ROC compares “online communion” of OCU with Kashpirovsky’s sessions
The Russian Church compared “online communion” of the OCU with TV sessions of the “healer” Kashpirovsky and noted that such rituals reveal this pseudo-church structure.
On May 30, 2020, the Head of the Department for External Church Relations of the Moscow Patriarchate, Metropolitan Hilarion of Volokolamsk, compared “online Eucharist” of the OCU with TV sessions of the “healer” Anatoly Kashpirovsky and called the rite as a “magical practice” that “cannot be taken seriously”. He said this on the air of the program "Church and World" on the TV channel "Russia 24", RIA Novosti reports.
Commenting on the Holy Communion sacrament conducted by the cleric of the OCU Igor Savva through video-conferencing, Metropolitan Hilarion of Volokolamsk noted that it is not worth talking seriously about the OCU as a Church – such entities, as he said, are called “schismatic gatherings” in the church environment, and “despite the fact that Patriarch Bartholomew of Constantinople tried to legitimize this structure, it failed to become a true church.”
“If the so-called priests of this 'church' perform such ceremonies, this only indicates internal developments in this pseudo-church structure,” said the hierarch.
The hierarch compared these actions with the television sessions of “healers” Anatoly Kashpirovsky and Allan Chumak, who were popular 30 years ago in the USSR, and reiterated that “all magical practices of this sort are rejected and condemned by the Church."

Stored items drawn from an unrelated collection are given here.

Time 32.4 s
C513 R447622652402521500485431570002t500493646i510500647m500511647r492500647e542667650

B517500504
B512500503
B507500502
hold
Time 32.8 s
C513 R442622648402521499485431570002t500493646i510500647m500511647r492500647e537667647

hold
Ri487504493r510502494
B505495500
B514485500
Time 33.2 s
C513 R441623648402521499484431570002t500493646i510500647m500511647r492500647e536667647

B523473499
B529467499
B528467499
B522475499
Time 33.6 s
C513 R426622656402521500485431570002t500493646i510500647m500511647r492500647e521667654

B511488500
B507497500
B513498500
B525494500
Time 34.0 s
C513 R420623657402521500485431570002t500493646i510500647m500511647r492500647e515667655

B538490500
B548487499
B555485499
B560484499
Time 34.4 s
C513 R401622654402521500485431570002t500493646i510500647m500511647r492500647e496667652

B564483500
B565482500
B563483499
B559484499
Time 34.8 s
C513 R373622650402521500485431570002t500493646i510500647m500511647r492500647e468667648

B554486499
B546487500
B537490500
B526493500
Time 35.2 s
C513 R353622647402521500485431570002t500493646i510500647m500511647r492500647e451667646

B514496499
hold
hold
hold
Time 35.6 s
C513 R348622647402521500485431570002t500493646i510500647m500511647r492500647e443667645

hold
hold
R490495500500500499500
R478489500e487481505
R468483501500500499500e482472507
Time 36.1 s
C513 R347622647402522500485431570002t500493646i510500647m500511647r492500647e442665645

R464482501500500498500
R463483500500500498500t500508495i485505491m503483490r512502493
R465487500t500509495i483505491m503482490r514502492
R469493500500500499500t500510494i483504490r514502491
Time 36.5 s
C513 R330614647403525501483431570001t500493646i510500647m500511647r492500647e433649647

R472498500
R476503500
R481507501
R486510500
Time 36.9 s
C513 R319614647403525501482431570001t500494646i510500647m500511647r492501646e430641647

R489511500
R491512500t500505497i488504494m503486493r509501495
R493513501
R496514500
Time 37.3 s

“I think it’s impossible to take this event seriously insomuch as it is impossible to take seriously the structure that now exists in Ukraine under the name of the ‘Orthodox Church of Ukraine’. Since the time of Kievan Rus, Ukraine has one canonical Church, which is called the Ukrainian Orthodox Church and is currently led by His Beatitude Metropolitan Onuphry,” concluded the representative of the Russian Orthodox Church.
As reported by the UOJ, earlier Igor Savva, rector of the Zaporizhia community of Fides, Spes, Caritas et Sapientia, a former UOC priest who was banned from ministry, said that under quarantine conditions due to the coronavirus, he performed the Holy Communion for his parishioners via video conferencing.